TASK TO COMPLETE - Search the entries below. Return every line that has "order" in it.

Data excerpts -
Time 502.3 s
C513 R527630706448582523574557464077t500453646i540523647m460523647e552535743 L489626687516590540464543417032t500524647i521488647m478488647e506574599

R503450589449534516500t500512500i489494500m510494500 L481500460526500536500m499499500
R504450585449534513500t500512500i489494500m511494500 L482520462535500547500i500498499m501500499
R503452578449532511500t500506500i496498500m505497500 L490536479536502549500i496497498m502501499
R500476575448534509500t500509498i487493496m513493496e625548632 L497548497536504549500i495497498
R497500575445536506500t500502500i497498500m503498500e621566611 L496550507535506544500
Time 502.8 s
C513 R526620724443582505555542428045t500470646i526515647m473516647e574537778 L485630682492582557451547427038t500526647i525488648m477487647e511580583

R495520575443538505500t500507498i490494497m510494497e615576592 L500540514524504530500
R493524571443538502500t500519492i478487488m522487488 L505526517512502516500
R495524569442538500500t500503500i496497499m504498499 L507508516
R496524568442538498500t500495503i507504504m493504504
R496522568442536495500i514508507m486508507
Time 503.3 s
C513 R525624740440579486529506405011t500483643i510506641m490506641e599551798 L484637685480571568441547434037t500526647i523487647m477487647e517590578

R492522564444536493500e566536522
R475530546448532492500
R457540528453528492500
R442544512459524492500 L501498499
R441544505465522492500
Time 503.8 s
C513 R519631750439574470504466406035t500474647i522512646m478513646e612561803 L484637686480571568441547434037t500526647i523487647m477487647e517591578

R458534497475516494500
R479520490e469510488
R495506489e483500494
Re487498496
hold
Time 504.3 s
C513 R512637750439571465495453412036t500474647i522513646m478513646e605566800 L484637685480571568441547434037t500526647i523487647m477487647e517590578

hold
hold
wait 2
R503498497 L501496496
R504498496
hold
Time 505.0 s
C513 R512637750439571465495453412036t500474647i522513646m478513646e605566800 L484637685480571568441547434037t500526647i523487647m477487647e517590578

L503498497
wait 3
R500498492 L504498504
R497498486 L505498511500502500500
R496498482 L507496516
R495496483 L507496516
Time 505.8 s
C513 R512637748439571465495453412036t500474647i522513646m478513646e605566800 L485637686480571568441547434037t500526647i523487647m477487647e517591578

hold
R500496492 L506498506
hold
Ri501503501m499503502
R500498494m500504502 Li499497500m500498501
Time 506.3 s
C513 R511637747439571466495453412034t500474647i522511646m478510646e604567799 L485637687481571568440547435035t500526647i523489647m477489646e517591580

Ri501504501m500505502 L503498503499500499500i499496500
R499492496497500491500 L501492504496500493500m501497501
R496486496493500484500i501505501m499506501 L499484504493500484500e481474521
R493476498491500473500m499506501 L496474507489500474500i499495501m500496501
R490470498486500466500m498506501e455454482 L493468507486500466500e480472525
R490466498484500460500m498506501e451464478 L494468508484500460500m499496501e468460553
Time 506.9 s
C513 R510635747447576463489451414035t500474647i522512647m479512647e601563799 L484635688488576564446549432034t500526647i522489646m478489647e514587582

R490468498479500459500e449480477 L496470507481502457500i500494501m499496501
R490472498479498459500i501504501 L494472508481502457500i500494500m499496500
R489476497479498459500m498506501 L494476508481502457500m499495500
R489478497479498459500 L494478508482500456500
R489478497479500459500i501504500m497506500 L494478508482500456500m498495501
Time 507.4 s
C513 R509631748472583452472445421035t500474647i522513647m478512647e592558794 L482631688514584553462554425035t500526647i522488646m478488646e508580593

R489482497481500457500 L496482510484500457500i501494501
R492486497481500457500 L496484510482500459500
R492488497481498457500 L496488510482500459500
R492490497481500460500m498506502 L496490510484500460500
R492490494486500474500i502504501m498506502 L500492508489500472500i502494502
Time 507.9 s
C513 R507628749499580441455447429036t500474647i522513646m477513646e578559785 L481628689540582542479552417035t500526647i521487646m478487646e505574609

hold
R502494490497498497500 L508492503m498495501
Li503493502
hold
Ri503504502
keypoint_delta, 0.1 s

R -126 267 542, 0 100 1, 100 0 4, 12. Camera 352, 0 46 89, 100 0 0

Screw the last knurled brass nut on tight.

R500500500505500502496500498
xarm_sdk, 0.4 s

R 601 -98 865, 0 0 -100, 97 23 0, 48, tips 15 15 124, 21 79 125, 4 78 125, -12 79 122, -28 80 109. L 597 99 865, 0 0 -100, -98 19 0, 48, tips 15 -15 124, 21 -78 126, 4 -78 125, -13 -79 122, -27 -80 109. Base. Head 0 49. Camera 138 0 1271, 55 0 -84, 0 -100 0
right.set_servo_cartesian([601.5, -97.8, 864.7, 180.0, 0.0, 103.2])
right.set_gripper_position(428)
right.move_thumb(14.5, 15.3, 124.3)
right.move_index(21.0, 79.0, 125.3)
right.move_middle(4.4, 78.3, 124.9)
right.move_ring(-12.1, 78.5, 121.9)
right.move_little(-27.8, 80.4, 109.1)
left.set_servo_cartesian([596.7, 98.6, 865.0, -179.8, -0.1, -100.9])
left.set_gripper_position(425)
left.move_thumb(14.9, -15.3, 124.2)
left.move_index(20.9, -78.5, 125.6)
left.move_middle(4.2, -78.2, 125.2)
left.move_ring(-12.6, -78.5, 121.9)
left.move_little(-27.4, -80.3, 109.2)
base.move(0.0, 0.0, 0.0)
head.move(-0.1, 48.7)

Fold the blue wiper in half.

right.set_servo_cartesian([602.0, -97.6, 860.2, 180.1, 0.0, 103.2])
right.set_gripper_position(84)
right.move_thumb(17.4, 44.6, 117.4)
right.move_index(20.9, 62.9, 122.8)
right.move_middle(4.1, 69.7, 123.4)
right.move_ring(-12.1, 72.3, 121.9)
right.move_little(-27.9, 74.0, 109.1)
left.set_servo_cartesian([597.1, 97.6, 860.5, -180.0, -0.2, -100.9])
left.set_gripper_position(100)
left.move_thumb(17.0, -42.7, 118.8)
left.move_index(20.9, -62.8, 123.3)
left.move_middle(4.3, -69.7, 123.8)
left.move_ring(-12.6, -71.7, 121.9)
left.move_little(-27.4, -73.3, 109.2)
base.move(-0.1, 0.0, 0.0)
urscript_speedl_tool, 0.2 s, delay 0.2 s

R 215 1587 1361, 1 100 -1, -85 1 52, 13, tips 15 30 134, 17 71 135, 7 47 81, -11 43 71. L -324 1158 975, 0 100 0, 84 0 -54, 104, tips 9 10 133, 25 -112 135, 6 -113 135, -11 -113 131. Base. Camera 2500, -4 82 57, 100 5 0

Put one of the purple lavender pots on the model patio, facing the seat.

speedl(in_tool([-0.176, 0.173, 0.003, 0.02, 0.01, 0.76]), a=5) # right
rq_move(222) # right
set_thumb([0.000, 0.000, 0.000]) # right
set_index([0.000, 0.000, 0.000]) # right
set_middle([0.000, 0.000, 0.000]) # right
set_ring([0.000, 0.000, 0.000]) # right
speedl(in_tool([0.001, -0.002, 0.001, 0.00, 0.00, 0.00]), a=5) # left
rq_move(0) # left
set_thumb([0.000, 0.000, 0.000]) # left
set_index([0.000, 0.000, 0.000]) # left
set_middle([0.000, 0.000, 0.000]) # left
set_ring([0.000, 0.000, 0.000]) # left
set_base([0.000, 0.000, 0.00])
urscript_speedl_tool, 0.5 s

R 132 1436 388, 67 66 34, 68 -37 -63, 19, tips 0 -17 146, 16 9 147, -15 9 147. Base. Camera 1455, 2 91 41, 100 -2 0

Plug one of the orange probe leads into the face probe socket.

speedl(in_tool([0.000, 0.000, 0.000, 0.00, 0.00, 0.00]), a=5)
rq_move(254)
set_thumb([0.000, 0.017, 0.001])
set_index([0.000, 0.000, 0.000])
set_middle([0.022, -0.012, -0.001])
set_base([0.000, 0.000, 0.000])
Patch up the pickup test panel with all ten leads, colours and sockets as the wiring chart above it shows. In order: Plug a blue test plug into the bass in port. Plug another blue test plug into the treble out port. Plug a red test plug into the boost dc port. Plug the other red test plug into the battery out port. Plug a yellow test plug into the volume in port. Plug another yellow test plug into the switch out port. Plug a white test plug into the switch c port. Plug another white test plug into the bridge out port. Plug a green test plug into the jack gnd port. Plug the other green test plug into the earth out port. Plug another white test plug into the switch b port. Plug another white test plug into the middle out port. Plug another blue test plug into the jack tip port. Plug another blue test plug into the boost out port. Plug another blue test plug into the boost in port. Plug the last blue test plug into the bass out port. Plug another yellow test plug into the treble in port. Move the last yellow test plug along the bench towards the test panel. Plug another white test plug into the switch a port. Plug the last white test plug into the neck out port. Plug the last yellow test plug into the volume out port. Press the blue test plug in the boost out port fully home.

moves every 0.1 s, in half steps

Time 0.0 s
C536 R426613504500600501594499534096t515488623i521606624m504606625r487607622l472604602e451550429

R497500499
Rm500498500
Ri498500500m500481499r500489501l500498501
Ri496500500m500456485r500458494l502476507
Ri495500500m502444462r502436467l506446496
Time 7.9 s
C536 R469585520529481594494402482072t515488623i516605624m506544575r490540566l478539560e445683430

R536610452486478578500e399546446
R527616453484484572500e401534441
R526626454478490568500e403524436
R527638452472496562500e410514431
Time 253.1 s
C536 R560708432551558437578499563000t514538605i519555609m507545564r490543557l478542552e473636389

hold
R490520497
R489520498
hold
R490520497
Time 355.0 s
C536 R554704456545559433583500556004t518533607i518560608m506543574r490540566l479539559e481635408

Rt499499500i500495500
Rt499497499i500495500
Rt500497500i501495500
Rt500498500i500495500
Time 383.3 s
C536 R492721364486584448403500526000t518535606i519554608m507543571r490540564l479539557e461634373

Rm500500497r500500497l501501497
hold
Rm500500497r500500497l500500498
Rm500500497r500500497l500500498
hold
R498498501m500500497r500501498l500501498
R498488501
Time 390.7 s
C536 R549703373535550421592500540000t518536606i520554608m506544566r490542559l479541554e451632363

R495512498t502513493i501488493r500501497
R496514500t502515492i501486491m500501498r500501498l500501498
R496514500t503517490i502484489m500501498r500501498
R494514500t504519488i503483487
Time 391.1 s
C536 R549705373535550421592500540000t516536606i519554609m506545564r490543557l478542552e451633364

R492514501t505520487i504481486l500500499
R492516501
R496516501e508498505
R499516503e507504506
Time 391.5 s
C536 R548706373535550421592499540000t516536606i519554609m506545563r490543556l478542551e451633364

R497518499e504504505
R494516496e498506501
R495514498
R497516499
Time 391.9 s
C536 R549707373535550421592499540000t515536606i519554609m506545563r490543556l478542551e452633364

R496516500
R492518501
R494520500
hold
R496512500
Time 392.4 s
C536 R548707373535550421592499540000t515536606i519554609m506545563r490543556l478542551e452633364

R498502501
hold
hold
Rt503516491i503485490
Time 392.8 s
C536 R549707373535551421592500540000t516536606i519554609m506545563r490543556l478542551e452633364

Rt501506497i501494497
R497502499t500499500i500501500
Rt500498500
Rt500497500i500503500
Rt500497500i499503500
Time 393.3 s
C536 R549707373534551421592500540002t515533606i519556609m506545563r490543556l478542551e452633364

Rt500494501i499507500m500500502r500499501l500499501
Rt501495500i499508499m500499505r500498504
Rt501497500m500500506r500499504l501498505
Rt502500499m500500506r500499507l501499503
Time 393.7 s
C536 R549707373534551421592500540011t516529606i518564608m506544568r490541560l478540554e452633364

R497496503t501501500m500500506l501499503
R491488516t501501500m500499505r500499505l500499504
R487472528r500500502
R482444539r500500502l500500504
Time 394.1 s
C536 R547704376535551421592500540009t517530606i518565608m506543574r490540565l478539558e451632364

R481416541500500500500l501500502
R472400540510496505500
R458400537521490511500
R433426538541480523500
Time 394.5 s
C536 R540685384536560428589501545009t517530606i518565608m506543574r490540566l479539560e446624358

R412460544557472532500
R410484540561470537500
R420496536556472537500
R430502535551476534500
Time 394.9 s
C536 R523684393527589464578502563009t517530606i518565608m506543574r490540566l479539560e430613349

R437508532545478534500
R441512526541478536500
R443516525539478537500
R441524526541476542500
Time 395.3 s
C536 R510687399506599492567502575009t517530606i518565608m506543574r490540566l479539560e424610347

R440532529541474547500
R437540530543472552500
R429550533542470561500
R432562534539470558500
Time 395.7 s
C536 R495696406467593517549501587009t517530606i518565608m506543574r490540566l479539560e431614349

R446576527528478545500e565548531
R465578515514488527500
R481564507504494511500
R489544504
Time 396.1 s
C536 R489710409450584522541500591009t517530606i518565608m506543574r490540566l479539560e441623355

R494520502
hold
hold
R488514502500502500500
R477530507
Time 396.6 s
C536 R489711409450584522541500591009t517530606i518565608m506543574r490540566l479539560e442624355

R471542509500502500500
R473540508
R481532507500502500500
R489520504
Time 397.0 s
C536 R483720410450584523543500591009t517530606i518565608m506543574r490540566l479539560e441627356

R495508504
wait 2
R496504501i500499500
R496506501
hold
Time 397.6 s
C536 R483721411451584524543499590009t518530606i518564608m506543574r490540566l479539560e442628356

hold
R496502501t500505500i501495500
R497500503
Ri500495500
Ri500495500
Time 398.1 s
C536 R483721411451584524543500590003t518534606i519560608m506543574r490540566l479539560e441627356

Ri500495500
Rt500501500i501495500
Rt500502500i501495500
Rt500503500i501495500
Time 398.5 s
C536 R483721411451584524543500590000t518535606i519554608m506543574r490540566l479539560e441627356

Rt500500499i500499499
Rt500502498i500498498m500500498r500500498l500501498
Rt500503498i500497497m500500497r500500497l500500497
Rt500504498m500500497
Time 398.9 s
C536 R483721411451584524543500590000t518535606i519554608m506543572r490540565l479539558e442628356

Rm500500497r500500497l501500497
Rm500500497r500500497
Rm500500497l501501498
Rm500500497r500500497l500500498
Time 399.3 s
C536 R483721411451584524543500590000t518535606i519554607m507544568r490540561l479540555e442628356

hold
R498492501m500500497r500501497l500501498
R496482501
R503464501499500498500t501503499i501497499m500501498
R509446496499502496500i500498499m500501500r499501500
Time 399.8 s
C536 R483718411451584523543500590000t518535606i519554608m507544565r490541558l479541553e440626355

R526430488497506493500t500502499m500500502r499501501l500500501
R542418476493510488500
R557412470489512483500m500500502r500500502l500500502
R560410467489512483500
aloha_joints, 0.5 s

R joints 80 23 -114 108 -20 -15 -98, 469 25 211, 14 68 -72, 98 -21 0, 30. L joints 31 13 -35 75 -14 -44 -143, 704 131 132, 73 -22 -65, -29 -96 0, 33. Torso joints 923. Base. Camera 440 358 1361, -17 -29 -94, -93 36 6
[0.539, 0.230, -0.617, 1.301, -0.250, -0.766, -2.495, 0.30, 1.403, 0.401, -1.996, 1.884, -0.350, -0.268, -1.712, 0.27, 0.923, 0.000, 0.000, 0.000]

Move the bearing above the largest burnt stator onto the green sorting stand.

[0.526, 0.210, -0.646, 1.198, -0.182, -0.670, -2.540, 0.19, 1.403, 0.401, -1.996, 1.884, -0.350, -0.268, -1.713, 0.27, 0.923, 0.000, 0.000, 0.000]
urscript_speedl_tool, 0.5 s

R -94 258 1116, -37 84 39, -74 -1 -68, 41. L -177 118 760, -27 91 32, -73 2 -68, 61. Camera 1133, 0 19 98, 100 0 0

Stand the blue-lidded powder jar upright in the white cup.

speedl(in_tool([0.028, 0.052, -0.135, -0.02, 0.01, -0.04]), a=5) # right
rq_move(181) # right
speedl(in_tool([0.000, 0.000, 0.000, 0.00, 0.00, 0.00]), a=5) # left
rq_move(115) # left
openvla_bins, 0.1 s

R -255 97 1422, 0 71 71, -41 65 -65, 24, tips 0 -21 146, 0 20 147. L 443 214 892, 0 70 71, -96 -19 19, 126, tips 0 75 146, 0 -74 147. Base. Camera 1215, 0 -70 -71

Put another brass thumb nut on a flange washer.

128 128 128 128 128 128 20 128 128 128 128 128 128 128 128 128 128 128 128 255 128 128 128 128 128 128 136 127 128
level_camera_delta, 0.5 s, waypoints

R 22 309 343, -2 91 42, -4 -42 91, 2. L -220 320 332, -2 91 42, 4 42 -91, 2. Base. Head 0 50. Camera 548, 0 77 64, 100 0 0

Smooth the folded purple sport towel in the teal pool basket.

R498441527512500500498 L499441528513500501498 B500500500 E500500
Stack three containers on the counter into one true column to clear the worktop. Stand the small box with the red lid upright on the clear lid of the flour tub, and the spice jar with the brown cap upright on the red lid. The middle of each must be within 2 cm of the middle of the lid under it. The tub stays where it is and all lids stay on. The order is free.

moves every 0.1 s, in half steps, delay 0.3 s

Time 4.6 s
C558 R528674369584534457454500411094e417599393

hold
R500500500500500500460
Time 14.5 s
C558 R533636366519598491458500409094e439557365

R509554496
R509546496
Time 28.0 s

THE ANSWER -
Patch up the pickup test panel with all ten leads, colours and sockets as the wiring chart above it shows. In order: Plug a blue test plug into the bass in port. Plug another blue test plug into the treble out port. Plug a red test plug into the boost dc port. Plug the other red test plug into the battery out port. Plug a yellow test plug into the volume in port. Plug another yellow test plug into the switch out port. Plug a white test plug into the switch c port. Plug another white test plug into the bridge out port. Plug a green test plug into the jack gnd port. Plug the other green test plug into the earth out port. Plug another white test plug into the switch b port. Plug another white test plug into the middle out port. Plug another blue test plug into the jack tip port. Plug another blue test plug into the boost out port. Plug another blue test plug into the boost in port. Plug the last blue test plug into the bass out port. Plug another yellow test plug into the treble in port. Move the last yellow test plug along the bench towards the test panel. Plug another white test plug into the switch a port. Plug the last white test plug into the neck out port. Plug the last yellow test plug into the volume out port. Press the blue test plug in the boost out port fully home.
Stack three containers on the counter into one true column to clear the worktop. Stand the small box with the red lid upright on the clear lid of the flour tub, and the spice jar with the brown cap upright on the red lid. The middle of each must be within 2 cm of the middle of the lid under it. The tub stays where it is and all lids stay on. The order is free.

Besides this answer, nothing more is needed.